25 May 2009


my state is looking pretty stupid and sounding pretty weak these days. we are gridlocked financially, on the brink of economic collapse, and the entire political system is in desperate need of a reorganization.

first, there's prop 13. in 1978, the voters of california passed a ballot initiative to cap property taxes. in those first years, californians saved about $530 million per year. imagine what that has cost california these past several years, as home values have skyrocketed while the state coffers saw little to no benefit.

since passing prop 13, californians have voted to spend billions more on pet projects, by that same ballot initiative power. a power clearly too great for the greater public. as opposed as i am to this outlier democracy, at its simplest, the problem with the ballot initiative system is really only two-fold.

first, it generally means that the side with the most money buys the most advertisements, which means that the rich guys in special interests suits are buying laws. and that's because, secondly, the system gives legislative power to dummies, whose emotional connection to the issue is the driving force behind which way we pull the lever.

folks, we elect representatives to read bills, study history, hear both sides. we the voters either see some skewed pieces of propaganda, or we go off and read a 3-paragraph synopsis that makes less sense than memento, and then collectively, we vote to make laws.

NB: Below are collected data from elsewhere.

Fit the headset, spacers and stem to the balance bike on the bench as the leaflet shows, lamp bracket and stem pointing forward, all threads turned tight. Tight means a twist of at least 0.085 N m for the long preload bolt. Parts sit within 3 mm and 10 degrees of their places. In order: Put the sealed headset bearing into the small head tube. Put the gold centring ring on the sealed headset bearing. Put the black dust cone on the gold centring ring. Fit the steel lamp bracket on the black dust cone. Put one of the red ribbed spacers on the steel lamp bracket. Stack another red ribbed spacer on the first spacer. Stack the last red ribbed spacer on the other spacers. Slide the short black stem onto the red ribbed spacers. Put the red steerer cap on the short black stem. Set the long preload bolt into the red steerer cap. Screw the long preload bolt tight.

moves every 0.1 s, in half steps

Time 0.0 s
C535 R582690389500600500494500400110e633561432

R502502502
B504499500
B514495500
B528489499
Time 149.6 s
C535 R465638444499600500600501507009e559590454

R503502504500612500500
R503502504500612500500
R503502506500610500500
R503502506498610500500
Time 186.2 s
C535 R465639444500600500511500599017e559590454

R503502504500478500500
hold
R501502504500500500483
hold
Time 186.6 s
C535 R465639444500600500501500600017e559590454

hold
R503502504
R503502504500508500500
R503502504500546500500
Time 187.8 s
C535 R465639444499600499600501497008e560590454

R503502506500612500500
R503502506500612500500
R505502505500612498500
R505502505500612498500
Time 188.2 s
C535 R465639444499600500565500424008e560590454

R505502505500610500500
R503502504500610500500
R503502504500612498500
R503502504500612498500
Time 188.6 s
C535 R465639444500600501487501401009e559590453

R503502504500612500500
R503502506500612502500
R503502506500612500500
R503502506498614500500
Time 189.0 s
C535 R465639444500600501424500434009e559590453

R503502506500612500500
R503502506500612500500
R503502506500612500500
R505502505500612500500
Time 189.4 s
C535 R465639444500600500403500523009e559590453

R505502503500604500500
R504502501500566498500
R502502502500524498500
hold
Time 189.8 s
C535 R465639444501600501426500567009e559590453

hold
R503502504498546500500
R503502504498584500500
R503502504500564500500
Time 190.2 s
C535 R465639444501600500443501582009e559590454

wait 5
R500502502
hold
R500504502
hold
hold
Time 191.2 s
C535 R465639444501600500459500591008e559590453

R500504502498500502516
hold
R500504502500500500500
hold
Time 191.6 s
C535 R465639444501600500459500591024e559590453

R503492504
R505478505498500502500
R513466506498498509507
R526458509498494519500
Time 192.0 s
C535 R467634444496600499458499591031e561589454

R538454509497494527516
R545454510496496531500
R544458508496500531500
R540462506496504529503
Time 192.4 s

let me make this clear, we are not educated enough in all of the intricacies of law, politics, and history to make laws. it is above our voting grade. and dear california, we will be in bankruptcy, and we will take the country with us, if we do not get our act together and fix this broken political system.




  1. I can't help wondering how bad things need to get before anything changes. (And, I don't want to imagine what that's going to look like.) I was a poll worker in Orange County last week for the "Special" Election, and you should have heard some of the crap I had to listen to (even though, technically, people weren't supposed to talk about anything political). They just couldn't help themselves. "Legislative power to dummies," indeed.